Winnipeg Free Press - PRINT EDITION
End supply management for the right reasons
Canada's invitation to join the Trans-Pacific Partnership in recent weeks has led to a debate around the future of supply management. Some have suggested that consumers will finally have access to more affordable food products like milk and eggs.
Prices for food which are affected by supply management have increased significantly in recent years. Multiple reports have shown over the years that Canadians consistently pay at least 30 per cent more for milk than most countries in the world. Quebec is in worse shape, since it regulates prices at retail. Canadians also take a financial hit in the purchase of several dairy products, eggs and poultry.

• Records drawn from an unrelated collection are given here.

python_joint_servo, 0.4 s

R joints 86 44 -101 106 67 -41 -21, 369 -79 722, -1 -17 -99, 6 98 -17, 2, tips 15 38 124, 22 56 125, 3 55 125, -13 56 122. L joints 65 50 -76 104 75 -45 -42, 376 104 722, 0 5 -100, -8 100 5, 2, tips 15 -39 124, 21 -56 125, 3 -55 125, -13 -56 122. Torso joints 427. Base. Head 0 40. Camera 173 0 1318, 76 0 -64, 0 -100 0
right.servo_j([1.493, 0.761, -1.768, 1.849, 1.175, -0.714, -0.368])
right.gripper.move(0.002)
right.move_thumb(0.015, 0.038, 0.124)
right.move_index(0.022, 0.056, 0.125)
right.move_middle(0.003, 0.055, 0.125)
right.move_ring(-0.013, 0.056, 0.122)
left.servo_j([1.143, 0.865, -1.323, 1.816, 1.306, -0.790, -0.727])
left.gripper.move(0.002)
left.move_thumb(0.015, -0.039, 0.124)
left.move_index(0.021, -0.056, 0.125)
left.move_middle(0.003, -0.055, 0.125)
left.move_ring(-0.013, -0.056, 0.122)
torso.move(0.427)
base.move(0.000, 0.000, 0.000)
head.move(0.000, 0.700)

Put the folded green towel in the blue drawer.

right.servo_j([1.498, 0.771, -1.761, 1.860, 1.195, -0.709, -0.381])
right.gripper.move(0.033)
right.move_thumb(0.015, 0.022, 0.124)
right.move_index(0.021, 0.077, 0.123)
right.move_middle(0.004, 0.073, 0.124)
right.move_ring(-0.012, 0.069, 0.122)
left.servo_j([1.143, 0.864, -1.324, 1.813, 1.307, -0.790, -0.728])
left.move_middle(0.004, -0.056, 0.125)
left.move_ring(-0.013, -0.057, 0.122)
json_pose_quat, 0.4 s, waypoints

Compared to other countries, though, supply management has given Canadian consumers stable, and most importantly, predictable prices for more than 40 years. To suggest that milk and eggs will be cheaper without supply management is highly speculative. If anything, by ending our trade-distorting scheme, prices will likely vary more and could go either way.

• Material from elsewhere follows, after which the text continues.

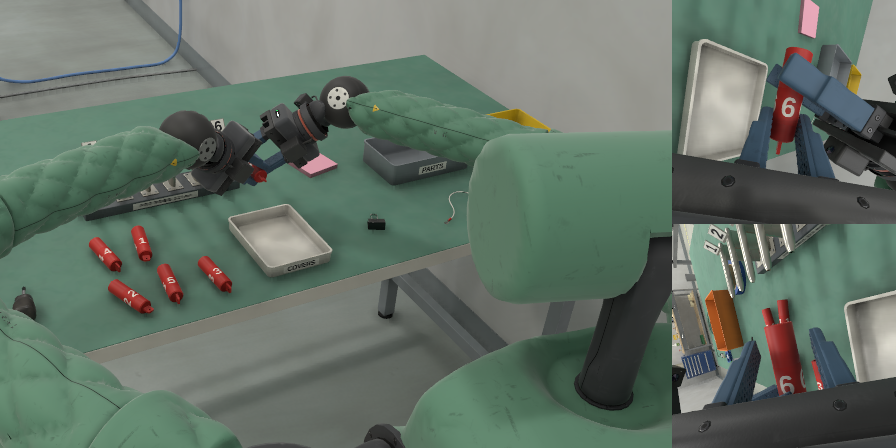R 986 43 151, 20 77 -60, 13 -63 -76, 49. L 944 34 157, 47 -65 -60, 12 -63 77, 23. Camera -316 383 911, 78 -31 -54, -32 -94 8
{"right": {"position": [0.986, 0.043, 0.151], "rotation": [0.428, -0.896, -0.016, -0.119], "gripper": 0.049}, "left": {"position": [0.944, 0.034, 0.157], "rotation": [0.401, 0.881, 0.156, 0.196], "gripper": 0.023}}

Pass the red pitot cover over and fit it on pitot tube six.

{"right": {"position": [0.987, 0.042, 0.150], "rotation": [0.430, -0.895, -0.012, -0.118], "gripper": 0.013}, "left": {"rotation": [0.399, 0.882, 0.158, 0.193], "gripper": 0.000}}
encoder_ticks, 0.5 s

The most important wild card, of course, is the United States.
Since Americans have been operating under free-market rules for decades, farms in the U.S. are much more efficient. The U.S. could simply alienate our supply-managed sectors overnight. Such dominance could jeopardize our food sovereignty and allow American-based processors to control Canadian market conditions.
An impending price war over the short term could lead to perhaps higher prices in the future. It's a highly improbable scenario, but possible nevertheless.

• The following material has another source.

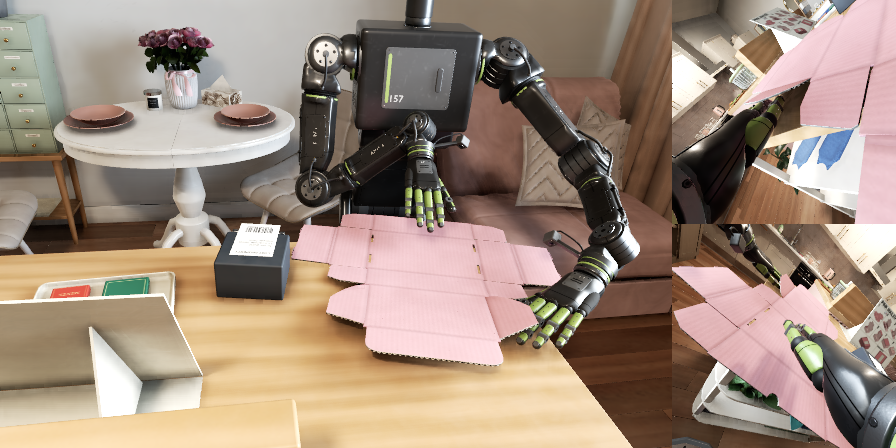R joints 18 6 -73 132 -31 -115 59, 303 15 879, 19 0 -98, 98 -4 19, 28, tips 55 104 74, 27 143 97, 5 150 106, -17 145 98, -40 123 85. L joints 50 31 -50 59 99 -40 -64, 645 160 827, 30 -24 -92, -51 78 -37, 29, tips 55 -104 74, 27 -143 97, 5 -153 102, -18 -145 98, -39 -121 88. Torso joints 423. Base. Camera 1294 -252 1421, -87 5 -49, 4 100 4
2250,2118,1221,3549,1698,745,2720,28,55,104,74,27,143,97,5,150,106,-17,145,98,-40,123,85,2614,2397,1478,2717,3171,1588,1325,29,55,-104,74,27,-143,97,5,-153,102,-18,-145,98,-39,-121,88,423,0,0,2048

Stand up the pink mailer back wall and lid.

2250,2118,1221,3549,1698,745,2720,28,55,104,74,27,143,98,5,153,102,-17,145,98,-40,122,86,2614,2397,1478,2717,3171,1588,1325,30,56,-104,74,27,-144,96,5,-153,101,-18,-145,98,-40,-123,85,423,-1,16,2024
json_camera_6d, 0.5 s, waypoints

Many experts often compare Canada with Australia, New Zealand, Korea and the United Kingdom, all of which ended their own supply-management schemes years ago. Yet Canada can hardly be compared to these countries since it is situated just north of the current No.1 economy in the world.
Other pressures upwards may emerge over time. Because of China and other emerging markets where many consumers are developing a taste for dairy products, many pundits expect the market for these products to remain robust. There has been a fundamental change in supply and demand for food internationally, which has pushed prices to their current high levels.
New Zealand and Australia have reaped the benefits over the last decade. The downside is that while these prices are good for food exports, some consumers in exporting economies have felt the effects of this in their shopping carts. Domestic prices have gone up since processors are lured towards international markets.
On the other hand, we may see prices decrease due to prolonged price wars and food distributors using former supply-managed food products as loss-leaders to gain supermarket supremacy. We have seen this in many countries. The reality is that most consumers don't really look at retail prices when buying essential food products like milk, eggs, or chicken.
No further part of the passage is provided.